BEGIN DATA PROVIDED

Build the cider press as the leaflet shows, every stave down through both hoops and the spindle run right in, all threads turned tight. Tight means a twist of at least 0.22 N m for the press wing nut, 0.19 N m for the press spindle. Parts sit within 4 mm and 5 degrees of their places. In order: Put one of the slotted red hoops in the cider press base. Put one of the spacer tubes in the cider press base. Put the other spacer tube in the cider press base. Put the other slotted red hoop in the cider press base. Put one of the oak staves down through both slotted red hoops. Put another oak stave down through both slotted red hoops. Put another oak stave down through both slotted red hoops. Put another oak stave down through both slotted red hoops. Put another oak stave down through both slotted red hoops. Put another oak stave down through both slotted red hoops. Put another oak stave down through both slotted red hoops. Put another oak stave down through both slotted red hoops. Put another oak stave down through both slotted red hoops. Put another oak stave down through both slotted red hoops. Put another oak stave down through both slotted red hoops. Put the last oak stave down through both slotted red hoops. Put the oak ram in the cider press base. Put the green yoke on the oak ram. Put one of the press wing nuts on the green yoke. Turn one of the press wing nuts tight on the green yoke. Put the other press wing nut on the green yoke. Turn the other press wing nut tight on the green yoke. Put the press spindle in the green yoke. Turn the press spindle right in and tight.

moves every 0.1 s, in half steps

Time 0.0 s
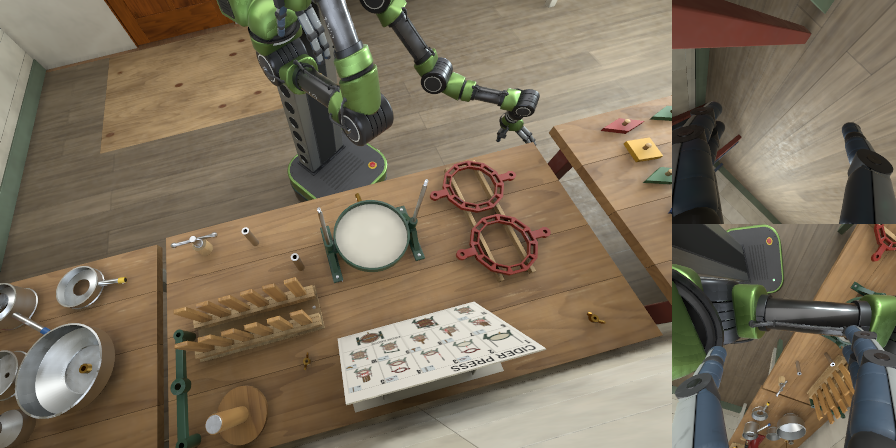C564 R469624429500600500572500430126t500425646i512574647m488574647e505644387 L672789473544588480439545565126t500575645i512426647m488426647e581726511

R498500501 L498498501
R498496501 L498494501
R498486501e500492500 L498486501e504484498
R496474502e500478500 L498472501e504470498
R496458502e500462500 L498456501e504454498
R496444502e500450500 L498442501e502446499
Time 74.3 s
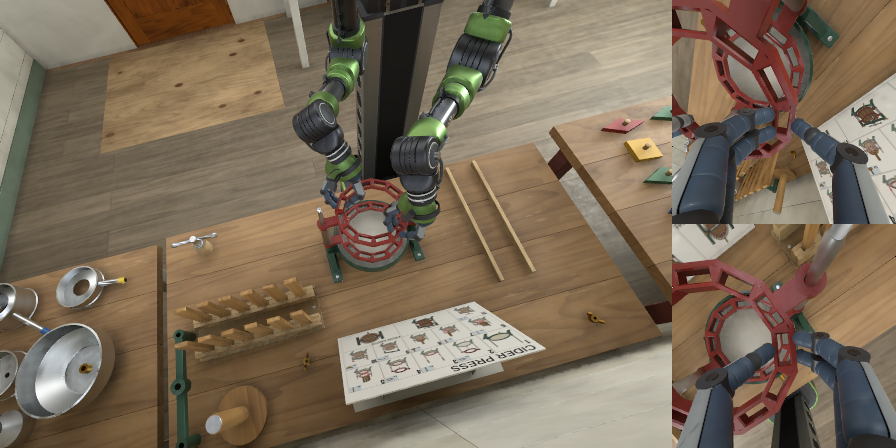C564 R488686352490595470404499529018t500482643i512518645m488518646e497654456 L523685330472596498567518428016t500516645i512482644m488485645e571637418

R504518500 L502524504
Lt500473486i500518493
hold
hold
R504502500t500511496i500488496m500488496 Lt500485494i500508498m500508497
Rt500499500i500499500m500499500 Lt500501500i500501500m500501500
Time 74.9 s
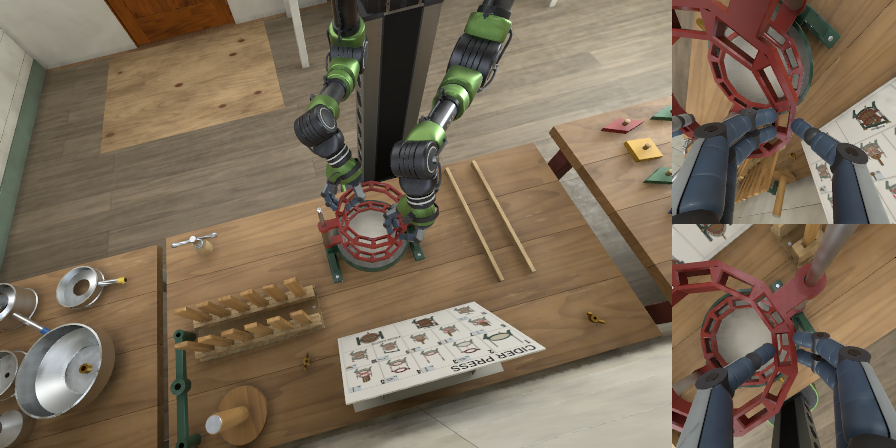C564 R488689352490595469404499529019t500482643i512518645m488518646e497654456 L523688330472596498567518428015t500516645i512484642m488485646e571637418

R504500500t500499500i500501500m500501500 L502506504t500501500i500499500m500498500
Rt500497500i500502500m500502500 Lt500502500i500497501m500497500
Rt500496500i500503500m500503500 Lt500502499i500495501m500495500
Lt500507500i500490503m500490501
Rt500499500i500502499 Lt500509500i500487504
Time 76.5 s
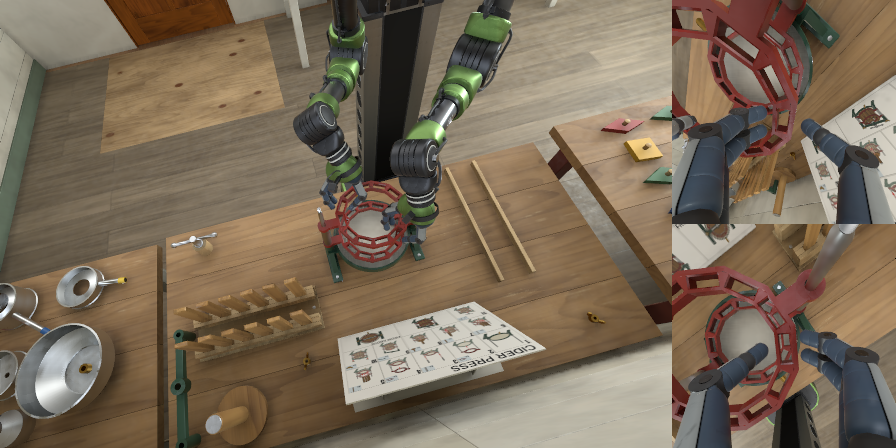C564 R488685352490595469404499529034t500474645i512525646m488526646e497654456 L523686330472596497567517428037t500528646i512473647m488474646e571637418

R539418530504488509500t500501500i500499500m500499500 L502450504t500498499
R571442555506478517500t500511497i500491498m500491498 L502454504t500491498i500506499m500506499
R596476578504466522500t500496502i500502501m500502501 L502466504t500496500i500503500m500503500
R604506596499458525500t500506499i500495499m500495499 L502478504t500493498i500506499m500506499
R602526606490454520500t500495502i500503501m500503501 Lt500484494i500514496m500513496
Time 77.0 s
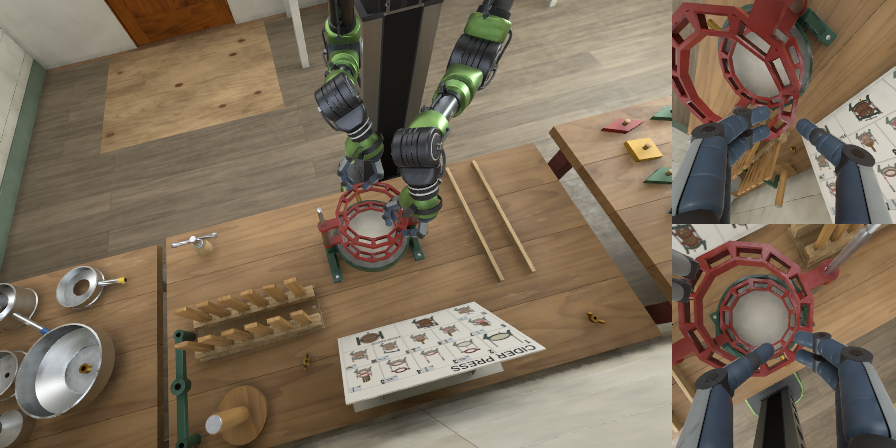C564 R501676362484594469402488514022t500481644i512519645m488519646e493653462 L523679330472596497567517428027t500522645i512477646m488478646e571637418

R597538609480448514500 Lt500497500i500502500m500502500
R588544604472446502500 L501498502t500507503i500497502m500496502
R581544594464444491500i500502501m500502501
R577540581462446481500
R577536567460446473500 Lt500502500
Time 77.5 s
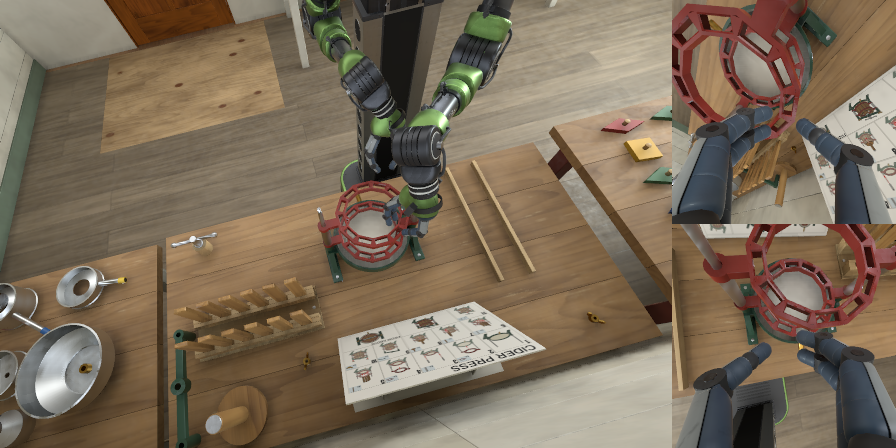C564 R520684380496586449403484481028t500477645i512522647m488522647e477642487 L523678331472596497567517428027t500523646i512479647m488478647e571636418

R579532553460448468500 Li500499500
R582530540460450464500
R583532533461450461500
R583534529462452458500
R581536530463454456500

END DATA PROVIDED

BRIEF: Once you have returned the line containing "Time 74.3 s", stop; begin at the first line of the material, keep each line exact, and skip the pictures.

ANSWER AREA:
Build the cider press as the leaflet shows, every stave down through both hoops and the spindle run right in, all threads turned tight. Tight means a twist of at least 0.22 N m for the press wing nut, 0.19 N m for the press spindle. Parts sit within 4 mm and 5 degrees of their places. In order: Put one of the slotted red hoops in the cider press base. Put one of the spacer tubes in the cider press base. Put the other spacer tube in the cider press base. Put the other slotted red hoop in the cider press base. Put one of the oak staves down through both slotted red hoops. Put another oak stave down through both slotted red hoops. Put another oak stave down through both slotted red hoops. Put another oak stave down through both slotted red hoops. Put another oak stave down through both slotted red hoops. Put another oak stave down through both slotted red hoops. Put another oak stave down through both slotted red hoops. Put another oak stave down through both slotted red hoops. Put another oak stave down through both slotted red hoops. Put another oak stave down through both slotted red hoops. Put another oak stave down through both slotted red hoops. Put the last oak stave down through both slotted red hoops. Put the oak ram in the cider press base. Put the green yoke on the oak ram. Put one of the press wing nuts on the green yoke. Turn one of the press wing nuts tight on the green yoke. Put the other press wing nut on the green yoke. Turn the other press wing nut tight on the green yoke. Put the press spindle in the green yoke. Turn the press spindle right in and tight.

moves every 0.1 s, in half steps

Time 0.0 s
C564 R469624429500600500572500430126t500425646i512574647m488574647e505644387 L672789473544588480439545565126t500575645i512426647m488426647e581726511

R498500501 L498498501
R498496501 L498494501
R498486501e500492500 L498486501e504484498
R496474502e500478500 L498472501e504470498
R496458502e500462500 L498456501e504454498
R496444502e500450500 L498442501e502446499
Time 74.3 s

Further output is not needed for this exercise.